CHEM10007 · Fundamentals Of Chemistry
Stoichiometry, Solutions & Gases
This is the most calculation-heavy and most-tested chapter. You master the mass-mass stoichiometry roadmap, find limiting reagents and percentage yields, and report answers to the correct significant figures. You then handle solutions (molarity c = n/V, dilution and solution stoichiometry) and gases (the gas laws, partial pressures, and the ideal-gas equation pV = nRT with molar volume). These archetypes dominate Section B.
What this chapter covers
- 01Mass-mass roadmap: mass A → n(A) ÷ M → n(B) × mole ratio → mass B × M
- 02Limiting reagent: divide each reactant's moles by its coefficient; the smallest is limiting
- 03Percentage yield = (actual yield / theoretical yield) × 100
- 04Significant figures: × ÷ take the fewest sig figs; + − take the fewest decimal places
- 05Solubility (g per 100 g water); saturated, unsaturated and supersaturated solutions
- 06Molarity c = n/V (mol L−1); dilution c1V1 = c2V2; solution/titration stoichiometry
- 07Gas laws: Boyle (p ∝ 1/V), Charles (V ∝ T), combined p1V1/T1 = p2V2/T2
- 08Ideal gas pV = nRT (T in kelvin), Dalton's partial pressures, molar volume (24.8 L mol−1 at SLC), gas stoichiometry
Limiting reagent and mass of precipitate
- 1 mark — balanced equation with statesBalanced equation: BaCl2(aq) + Na2SO4(aq) → BaSO4(s) + 2NaCl(aq).

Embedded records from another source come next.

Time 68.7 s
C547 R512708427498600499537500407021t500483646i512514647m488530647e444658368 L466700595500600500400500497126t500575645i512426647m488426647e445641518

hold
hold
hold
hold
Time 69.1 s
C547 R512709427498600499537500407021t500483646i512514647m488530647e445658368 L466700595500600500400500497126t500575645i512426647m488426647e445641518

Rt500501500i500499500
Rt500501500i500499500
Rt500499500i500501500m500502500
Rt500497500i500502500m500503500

- 1 mark — moles of each reactantn(BaCl2) = 18.0 ÷ 208.2 = 0.0864 mol; n(Na2SO4) = 22.0 ÷ 142.0 = 0.155 mol.
- 1 mark — correct limiting reagentDivide by coefficients (both 1): 0.0864 vs 0.155, so BaCl2 is the limiting reagent.
- 1 mark — moles of productMole ratio BaCl2 : BaSO4 = 1 : 1, so n(BaSO4) = 0.0864 mol.

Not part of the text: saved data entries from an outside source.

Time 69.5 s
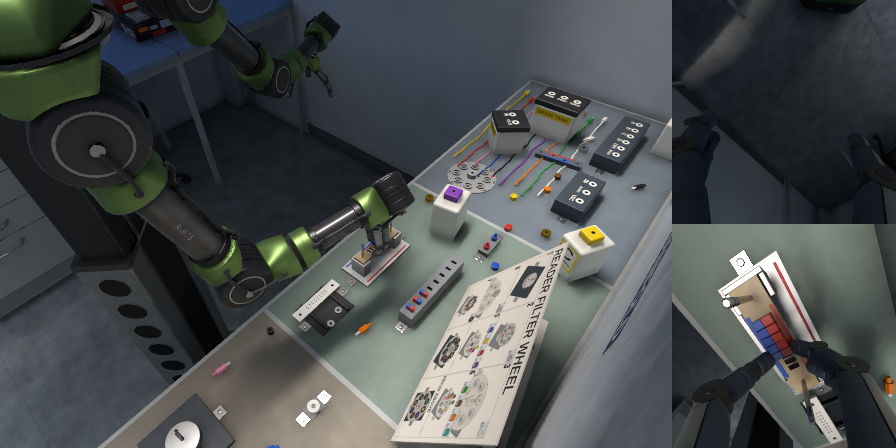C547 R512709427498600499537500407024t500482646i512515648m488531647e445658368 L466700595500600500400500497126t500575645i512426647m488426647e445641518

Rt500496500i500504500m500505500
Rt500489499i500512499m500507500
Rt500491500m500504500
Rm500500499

- 1 mark — mass with correct sig figsm(BaSO4) = 0.0864 × 233.4 = 20.2 g (3 sig figs).
Key terms
- Limiting reagent
- The reactant that is fully consumed first and therefore determines the maximum amount of product; found by dividing each reactant's moles by its coefficient and taking the smallest.
- Percentage yield
- The actual yield as a percentage of the theoretical (stoichiometric) yield: %yield = (actual / theoretical) × 100. Always ≤ 100 % in practice.
- Molarity (c)
- Concentration in moles of solute per litre of solution, c = n/V (mol L−1). The basis of n = cV used in titration arithmetic.
- Ideal gas equation
- pV = nRT, relating pressure, volume, moles and temperature, with R = 8.314 L kPa K−1 mol−1. Temperature must be in kelvin.
- Molar volume
- The volume occupied by one mole of an ideal gas: 24.8 L mol−1 at SLC (25 °C, 100 kPa) and 22.7 L mol−1 at STP (0 °C, 100 kPa).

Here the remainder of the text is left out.